Sequential message is an advanced message type provided by TDMQ for RocketMQ. For a specified topic, messages are published and consumed in strict accordance with the principle of First-In-First-Out (FIFO), that is, messages sent first are consumed first, and messages sent later are consumed later.
Sequential messages are suitable for scenarios that have strict requirements on the sequence of message sending and consumption.
Use Cases
The comparison between sequential message and general message is as follows:
|
| | High | Huge-throughput scenarios with no requirements for production and consumption sequence |
Sequential message | All messages in the specific topic follow the FIFO rule | Average | Average-throughput scenarios that require publishing and consuming all messages in strict accordance with the FIFO rule |
Sequential messages are often used in the following business scenarios:
Order creation: In some ecommerce systems, an order's creation, payment, refund, and logistics messages must be produced or consumed in strict sequence, No the order status will be messed up during consumption, which will affect the normal operation of the business. Therefore, the messages of this order must be produced and consumed in a certain sequence in the client and message queue. At the same time, the messages are sequentially dependent, and the processing of the next message must be dependent on the processing result of the preceding message.
Log sync: In the scenario of sequential event processing or real-time incremental data sync, sequential messages can also play a greater role. For example, it is necessary to ensure that database operations are in sequence when MySQL binlogs are synced.
Financial scenarios: In some matchmaking transaction scenarios like certain securities transactions, the first bidder is given priority in the case of the same biding price, so it is necessary to produce and consume sequential messages in a FIFO manner.
How It Works
In TDMQ for RocketMQ, the principle of sequential messages is shown in the figure below. You can partition messages according to a certain standard (such as ShardingKey in the figure), and messages of the same ShardingKey will be assigned to the same queue and consumed in sequence.
The code of sequential message is as shown below:
public class Producer {
public static void main(String[] args) throws UnsupportedEncodingException {
try {
DefaultMQProducer producer = new DefaultMQProducer("please_rename_unique_group_name");
producer.start();
String[] tags = new String[] {"TagA", "TagB", "TagC", "TagD", "TagE"};
for (int i = 0; i < 100; i++) {
int orderId = i % 10;
Message msg =
new Message("TopicTest", tags[i % tags.length], "KEY" + i,
("Hello RocketMQ " + i).getBytes(RemotingHelper.DEFAULT_CHARSET));
SendResult sendResult = producer.send(msg, new MessageQueueSelector() {
@Override
public MessageQueue select(List<MessageQueue> mqs, Message msg, Object arg) {
Integer id = (Integer) arg;
int index = id % mqs.size();
return mqs.get(index);
}
}, orderId);
System.out.printf("%s%n", sendResult);
}
producer.shutdown();
} catch (MQClientException | RemotingException | MQBrokerException | InterruptedException e) {
e.printStackTrace();
}
}
}
The main difference here is that the SendResult send(Message msg, MessageQueueSelector selector, Object arg)
method is called, MessageQueueSelector
is the queue selector, and arg
is a Java object, which can be passed in as the classification standard of the message sending partition.
The MessageQueueSelector
API is as follows:
public interface MessageQueueSelector {
MessageQueue select(final List<MessageQueue> mqs, final Message msg, final Object arg);
}
Among them, mqs
is the queue that can be sent, msg
is the message, arg
is the object passed in the above send
API, and the queue to which the message needs to be sent is returned.
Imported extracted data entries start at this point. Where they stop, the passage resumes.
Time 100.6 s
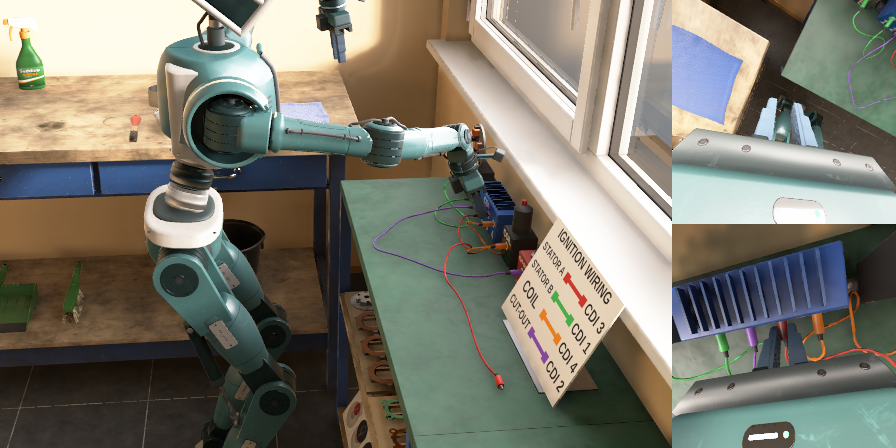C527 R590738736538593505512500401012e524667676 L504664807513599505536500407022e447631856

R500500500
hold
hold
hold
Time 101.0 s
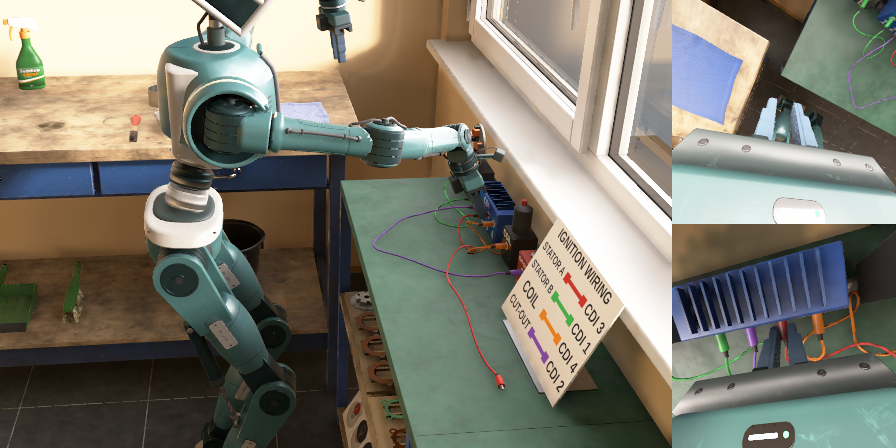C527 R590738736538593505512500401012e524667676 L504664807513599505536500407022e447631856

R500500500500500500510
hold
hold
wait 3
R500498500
In the above sample, orderId
is used as the partition classification standard, and the remainder of all queue numbers is used to send messages with the same orderId
to the same queue.
In the production environment, we recommend that you select the most fine-grained partition key for splitting. For example, when the order ID and user ID are used as the partition key keywords, the messages of the same end user will be processed in sequence, while those of different users will not.
Note
In order to ensure the high availability of messages, TDMQ for RocketMQ currently doesn't support "globally sequential messages" in a single queue (if you have already created globally sequential messages, you can use them normally); if you want to ensure global sequence, you can use consistent ShardingKey to do so.